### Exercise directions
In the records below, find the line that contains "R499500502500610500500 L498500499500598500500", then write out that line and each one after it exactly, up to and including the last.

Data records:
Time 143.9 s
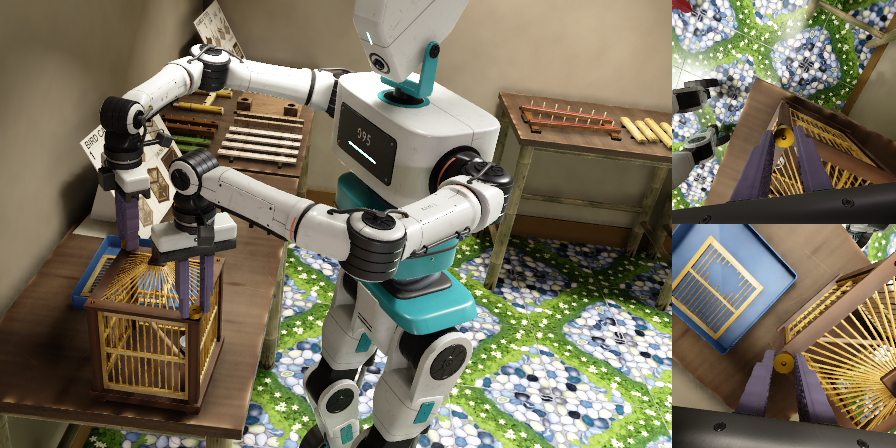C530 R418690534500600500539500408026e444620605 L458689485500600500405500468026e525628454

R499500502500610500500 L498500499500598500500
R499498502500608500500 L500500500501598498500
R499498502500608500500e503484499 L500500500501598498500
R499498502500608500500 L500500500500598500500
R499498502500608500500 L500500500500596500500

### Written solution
R499500502500610500500 L498500499500598500500
R499498502500608500500 L500500500501598498500
R499498502500608500500e503484499 L500500500501598498500
R499498502500608500500 L500500500500598500500
R499498502500608500500 L500500500500596500500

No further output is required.